I cannot give a full solution, but I will explain why your original example using MPI_Gather
does not work as expected.
使用lengthSubN=2
定义了2个浮点数的新数据类型,它们在此行中相邻存储在内存中:
With lengthSubN=2
you defined a new datatype of 2 floats which are stored adjacent in memory at this line:
MPI_Type_contiguous(lengthSubN, MPI_FLOAT, &rowType);
现在,让我们看一下第一个MPI_Gather
调用:
Now, let's take a look at the first MPI_Gather
call which is:
if(id == 0) {
MPI_Gather(&gridPtr[1][1], 1, rowType, global_grid[0], 1, rowType, 0, MPI_COMM_WORLD);
} else {
MPI_Gather(&gridPtr[1][1], 1, rowType, NULL, 0, rowType, 0, MPI_COMM_WORLD);
}
它需要1个rowType
,这是从每个列中的元素gridPtr[1][1]
开始的2个相邻浮点.这些是值:
It takes 1 rowType
which is 2 adjacent float starting at element gridPtr[1][1]

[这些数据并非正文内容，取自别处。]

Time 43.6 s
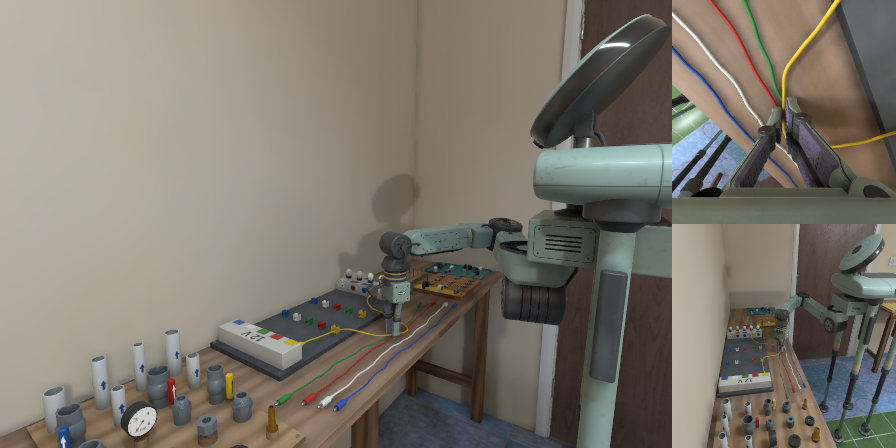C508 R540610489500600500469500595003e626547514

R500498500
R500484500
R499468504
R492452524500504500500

from each rank. These are the values:
id 0: 1.0 2.0
id 1: 5.0 6.0
id 2: 9.0 10.0
id 3: 13.0 14.0
并将它们放置在global_grid[0]
指向的接收缓冲区中相邻.该指针实际上指向第一行的开头,因此内存充满了:
and places them adjacent in the receive buffer pointed to by global_grid[0]

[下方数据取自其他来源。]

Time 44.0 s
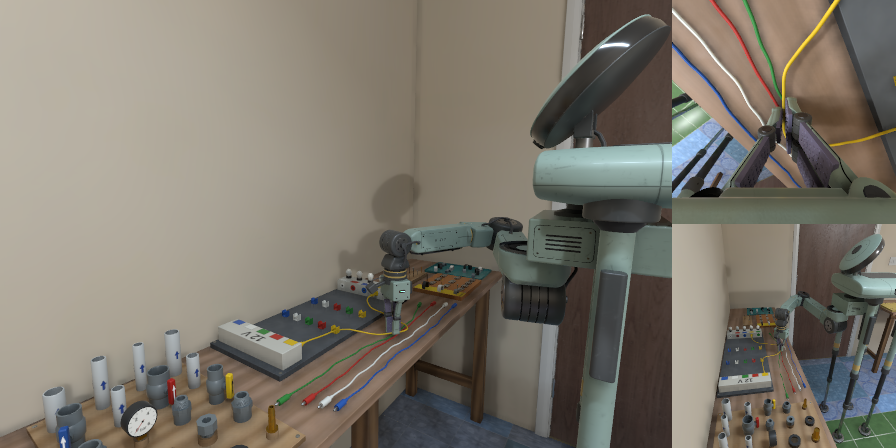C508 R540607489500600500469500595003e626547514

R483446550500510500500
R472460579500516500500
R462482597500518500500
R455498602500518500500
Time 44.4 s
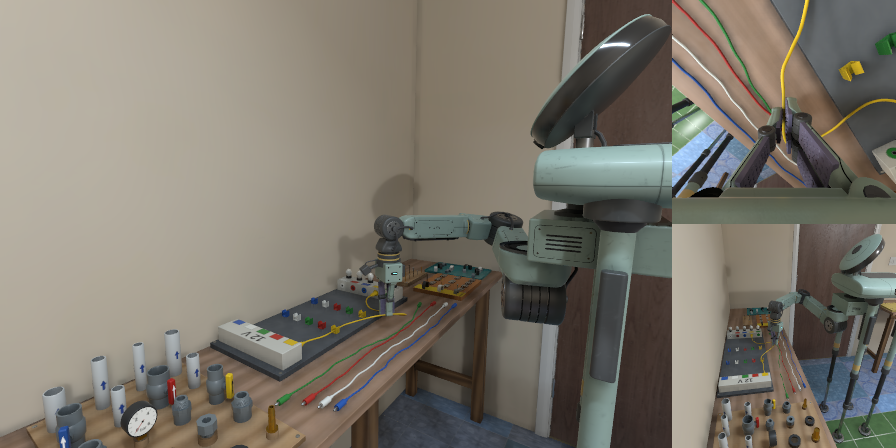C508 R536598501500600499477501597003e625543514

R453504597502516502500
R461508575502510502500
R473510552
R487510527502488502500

. This pointer actually points to the start of the first row, so that the memory is filled with:
1.0 2.0 5.0 6.0 9.0 10.0 13.0 14.0
但是,global_grid
每行只有4列,因此最后4个值将换行到global_grid[1]
(*)指向的第二行.这甚至可能是不确定的行为.因此,在此MPI_Gather
之后,global_grid
的内容为:
But, global_grid
has only 4 columns per row, so that the last 4 value wrap to the second row pointed to by global_grid[1]
(*). This may even by undefined behaviour. Thus, after this MPI_Gather
the contents of global_grid
is:
1.0 2.0 5.0 6.0
9.0 10.0 13.0 14.0
-3.0 -3.0 -3.0 -3.0
-3.0 -3.0 -3.0 -3.0
第二个MPI_Gather
以相同的方式工作,并在global_grid
的第二行开始写入:
The second MPI_Gather
works the same way and starts writing at the second row of global_grid
:
3.0 4.0 7.0 8.0 11.0 12.0 15.0 16.0
因此它覆盖了上面的一些值,结果如所观察到的:
It thus overwrites some values above and the result is as observed:
1.0 2.0 5.0 6.0
3.0 4.0 7.0 8.0
11.0 12.0 15.0 16.0
-3.0 -3.0 -3.0 -3.0
(*)allocate2d
实际上为2维数据缓冲区分配了连续的内存.
(*) allocate2d
actually allocates continous memory for the 2 dimensional data buffer.
这篇关于MPI_Gather()将中心元素转换成全局矩阵的文章就介绍到这了,希望我们推荐的答案对大家有所帮助,也希望大家多多支持IT屋!